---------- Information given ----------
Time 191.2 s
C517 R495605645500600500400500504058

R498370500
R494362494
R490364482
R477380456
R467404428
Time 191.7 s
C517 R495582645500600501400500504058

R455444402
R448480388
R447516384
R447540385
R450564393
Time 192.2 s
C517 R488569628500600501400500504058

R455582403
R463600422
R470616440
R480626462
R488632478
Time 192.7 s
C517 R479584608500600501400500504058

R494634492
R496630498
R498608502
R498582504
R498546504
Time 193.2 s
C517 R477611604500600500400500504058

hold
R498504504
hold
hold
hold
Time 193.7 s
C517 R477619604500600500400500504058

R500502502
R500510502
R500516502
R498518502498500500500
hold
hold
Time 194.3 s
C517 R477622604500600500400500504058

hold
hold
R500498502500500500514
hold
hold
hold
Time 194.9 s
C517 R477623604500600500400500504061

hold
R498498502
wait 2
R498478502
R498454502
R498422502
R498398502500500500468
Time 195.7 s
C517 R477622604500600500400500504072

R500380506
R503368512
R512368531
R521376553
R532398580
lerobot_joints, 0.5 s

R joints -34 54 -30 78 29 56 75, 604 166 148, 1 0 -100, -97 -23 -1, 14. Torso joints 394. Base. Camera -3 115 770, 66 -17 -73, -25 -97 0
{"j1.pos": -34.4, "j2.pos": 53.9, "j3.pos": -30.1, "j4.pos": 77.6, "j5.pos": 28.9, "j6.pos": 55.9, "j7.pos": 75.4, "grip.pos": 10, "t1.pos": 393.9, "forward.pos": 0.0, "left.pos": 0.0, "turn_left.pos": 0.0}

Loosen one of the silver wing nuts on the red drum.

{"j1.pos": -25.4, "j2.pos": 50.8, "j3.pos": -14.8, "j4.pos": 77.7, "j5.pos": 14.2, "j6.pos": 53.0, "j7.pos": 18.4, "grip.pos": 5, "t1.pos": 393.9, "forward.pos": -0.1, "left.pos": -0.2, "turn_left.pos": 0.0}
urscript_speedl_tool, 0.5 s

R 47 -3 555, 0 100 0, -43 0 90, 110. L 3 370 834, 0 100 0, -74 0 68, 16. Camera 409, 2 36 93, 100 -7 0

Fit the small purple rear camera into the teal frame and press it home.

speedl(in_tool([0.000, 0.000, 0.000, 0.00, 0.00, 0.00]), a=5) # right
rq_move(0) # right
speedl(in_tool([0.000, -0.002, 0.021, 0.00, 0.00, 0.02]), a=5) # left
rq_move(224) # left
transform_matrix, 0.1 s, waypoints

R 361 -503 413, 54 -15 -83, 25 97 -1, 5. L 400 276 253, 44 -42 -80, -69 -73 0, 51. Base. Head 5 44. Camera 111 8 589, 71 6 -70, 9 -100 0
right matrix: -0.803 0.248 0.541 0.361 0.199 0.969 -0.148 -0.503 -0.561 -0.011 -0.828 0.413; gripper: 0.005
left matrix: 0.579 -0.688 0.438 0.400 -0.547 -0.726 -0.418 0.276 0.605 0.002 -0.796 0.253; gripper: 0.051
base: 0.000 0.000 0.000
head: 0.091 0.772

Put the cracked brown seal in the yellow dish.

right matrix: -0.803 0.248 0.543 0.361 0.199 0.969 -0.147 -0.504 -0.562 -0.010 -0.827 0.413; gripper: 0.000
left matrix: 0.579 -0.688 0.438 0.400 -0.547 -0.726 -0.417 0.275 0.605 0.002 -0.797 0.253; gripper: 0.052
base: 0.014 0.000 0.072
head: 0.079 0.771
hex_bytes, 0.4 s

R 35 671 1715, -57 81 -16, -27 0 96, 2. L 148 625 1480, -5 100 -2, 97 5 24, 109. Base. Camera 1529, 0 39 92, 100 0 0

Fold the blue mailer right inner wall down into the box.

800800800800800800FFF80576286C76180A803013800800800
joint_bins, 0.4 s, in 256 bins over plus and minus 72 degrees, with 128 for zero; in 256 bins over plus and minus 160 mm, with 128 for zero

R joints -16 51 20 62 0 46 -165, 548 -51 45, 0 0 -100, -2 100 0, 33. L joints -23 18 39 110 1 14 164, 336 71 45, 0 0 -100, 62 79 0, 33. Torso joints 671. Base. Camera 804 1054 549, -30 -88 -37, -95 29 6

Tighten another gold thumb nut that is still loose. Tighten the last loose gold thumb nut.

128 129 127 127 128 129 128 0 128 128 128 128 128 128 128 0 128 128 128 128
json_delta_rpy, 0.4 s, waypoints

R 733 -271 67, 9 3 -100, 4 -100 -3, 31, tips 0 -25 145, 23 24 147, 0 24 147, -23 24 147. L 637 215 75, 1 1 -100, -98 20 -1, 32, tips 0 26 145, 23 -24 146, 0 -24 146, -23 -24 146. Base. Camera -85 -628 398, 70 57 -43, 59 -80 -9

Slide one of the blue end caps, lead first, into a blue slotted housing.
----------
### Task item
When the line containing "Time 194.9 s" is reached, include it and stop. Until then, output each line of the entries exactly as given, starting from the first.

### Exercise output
Time 191.2 s
C517 R495605645500600500400500504058

R498370500
R494362494
R490364482
R477380456
R467404428
Time 191.7 s
C517 R495582645500600501400500504058

R455444402
R448480388
R447516384
R447540385
R450564393
Time 192.2 s
C517 R488569628500600501400500504058

R455582403
R463600422
R470616440
R480626462
R488632478
Time 192.7 s
C517 R479584608500600501400500504058

R494634492
R496630498
R498608502
R498582504
R498546504
Time 193.2 s
C517 R477611604500600500400500504058

hold
R498504504
hold
hold
hold
Time 193.7 s
C517 R477619604500600500400500504058

R500502502
R500510502
R500516502
R498518502498500500500
hold
hold
Time 194.3 s
C517 R477622604500600500400500504058

hold
hold
R500498502500500500514
hold
hold
hold
Time 194.9 s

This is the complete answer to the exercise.